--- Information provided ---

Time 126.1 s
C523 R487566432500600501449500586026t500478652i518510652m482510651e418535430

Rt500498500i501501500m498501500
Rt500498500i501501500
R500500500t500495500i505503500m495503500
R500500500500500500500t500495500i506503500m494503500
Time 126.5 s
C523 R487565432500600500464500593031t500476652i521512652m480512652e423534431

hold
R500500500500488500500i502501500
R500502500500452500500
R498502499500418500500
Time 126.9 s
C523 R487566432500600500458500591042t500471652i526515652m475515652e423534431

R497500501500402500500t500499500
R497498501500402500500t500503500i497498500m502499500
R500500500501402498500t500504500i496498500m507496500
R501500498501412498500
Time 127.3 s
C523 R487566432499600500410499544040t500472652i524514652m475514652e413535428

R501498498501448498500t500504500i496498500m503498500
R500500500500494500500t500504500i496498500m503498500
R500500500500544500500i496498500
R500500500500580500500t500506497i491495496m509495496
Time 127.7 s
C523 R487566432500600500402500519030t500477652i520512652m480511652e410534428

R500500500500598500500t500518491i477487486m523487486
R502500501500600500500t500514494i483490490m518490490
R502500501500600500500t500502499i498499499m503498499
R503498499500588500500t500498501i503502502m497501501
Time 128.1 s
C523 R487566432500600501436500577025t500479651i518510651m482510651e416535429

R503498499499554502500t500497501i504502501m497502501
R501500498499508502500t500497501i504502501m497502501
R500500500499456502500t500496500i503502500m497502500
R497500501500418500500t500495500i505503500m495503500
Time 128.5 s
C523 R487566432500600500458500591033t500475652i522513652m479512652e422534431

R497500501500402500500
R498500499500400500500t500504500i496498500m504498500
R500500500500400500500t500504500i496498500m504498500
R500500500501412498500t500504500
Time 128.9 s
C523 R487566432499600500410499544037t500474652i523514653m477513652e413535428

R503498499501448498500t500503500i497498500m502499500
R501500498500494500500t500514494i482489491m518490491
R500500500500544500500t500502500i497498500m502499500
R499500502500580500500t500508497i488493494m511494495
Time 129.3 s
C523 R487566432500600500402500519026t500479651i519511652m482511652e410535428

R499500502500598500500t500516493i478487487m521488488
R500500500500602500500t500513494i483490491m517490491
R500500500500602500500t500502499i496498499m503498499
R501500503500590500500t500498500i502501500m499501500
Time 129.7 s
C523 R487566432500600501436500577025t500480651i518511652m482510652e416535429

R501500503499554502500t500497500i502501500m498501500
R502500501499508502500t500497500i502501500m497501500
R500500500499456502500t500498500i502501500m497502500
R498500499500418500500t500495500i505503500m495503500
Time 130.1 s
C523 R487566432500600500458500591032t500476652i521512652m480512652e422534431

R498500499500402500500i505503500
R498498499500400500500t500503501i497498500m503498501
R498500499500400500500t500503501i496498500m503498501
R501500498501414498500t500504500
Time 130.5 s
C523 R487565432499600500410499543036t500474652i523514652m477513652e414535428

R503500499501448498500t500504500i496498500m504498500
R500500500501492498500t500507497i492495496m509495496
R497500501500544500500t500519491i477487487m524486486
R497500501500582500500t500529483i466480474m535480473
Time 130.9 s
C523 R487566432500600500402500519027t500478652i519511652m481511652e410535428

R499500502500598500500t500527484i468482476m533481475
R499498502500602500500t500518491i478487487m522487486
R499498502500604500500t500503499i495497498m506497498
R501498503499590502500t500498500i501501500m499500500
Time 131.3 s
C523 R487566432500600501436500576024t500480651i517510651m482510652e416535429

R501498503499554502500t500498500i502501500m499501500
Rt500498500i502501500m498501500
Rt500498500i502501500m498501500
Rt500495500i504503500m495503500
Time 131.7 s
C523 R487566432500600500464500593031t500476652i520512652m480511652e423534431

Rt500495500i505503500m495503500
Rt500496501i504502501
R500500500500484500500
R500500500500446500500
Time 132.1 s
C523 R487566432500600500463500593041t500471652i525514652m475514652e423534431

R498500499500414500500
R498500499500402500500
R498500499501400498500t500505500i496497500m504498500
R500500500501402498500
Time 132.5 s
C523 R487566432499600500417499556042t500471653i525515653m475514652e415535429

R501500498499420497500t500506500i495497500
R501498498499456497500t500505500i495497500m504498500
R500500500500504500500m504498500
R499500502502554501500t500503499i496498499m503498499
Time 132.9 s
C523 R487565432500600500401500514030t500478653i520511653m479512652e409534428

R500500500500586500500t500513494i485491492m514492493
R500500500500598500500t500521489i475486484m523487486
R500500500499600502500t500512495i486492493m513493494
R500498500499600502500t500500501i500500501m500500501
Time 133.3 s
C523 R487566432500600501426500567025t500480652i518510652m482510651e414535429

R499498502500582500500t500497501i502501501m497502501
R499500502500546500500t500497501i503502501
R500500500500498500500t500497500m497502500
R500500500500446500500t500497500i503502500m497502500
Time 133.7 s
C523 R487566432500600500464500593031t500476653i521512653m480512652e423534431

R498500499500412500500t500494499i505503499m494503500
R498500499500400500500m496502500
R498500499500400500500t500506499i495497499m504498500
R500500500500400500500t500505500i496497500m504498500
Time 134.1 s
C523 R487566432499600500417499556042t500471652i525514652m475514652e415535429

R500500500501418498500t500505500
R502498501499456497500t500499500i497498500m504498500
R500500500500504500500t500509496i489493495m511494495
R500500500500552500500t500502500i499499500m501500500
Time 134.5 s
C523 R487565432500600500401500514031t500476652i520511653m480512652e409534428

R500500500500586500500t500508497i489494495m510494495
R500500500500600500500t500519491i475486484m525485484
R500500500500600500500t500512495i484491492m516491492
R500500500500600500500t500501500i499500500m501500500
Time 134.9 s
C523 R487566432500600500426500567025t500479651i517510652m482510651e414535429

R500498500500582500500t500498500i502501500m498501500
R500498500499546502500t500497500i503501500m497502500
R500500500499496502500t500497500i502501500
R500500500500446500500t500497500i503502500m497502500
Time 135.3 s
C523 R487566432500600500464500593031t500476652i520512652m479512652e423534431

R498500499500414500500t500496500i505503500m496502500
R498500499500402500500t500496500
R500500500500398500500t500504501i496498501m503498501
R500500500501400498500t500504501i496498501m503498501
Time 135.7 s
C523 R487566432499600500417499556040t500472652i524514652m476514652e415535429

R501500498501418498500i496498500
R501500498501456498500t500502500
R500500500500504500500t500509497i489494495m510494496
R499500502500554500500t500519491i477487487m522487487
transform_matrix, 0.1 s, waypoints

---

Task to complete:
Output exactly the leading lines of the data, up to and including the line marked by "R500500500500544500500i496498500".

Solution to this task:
Time 126.1 s
C523 R487566432500600501449500586026t500478652i518510652m482510651e418535430

Rt500498500i501501500m498501500
Rt500498500i501501500
R500500500t500495500i505503500m495503500
R500500500500500500500t500495500i506503500m494503500
Time 126.5 s
C523 R487565432500600500464500593031t500476652i521512652m480512652e423534431

hold
R500500500500488500500i502501500
R500502500500452500500
R498502499500418500500
Time 126.9 s
C523 R487566432500600500458500591042t500471652i526515652m475515652e423534431

R497500501500402500500t500499500
R497498501500402500500t500503500i497498500m502499500
R500500500501402498500t500504500i496498500m507496500
R501500498501412498500
Time 127.3 s
C523 R487566432499600500410499544040t500472652i524514652m475514652e413535428

R501498498501448498500t500504500i496498500m503498500
R500500500500494500500t500504500i496498500m503498500
R500500500500544500500i496498500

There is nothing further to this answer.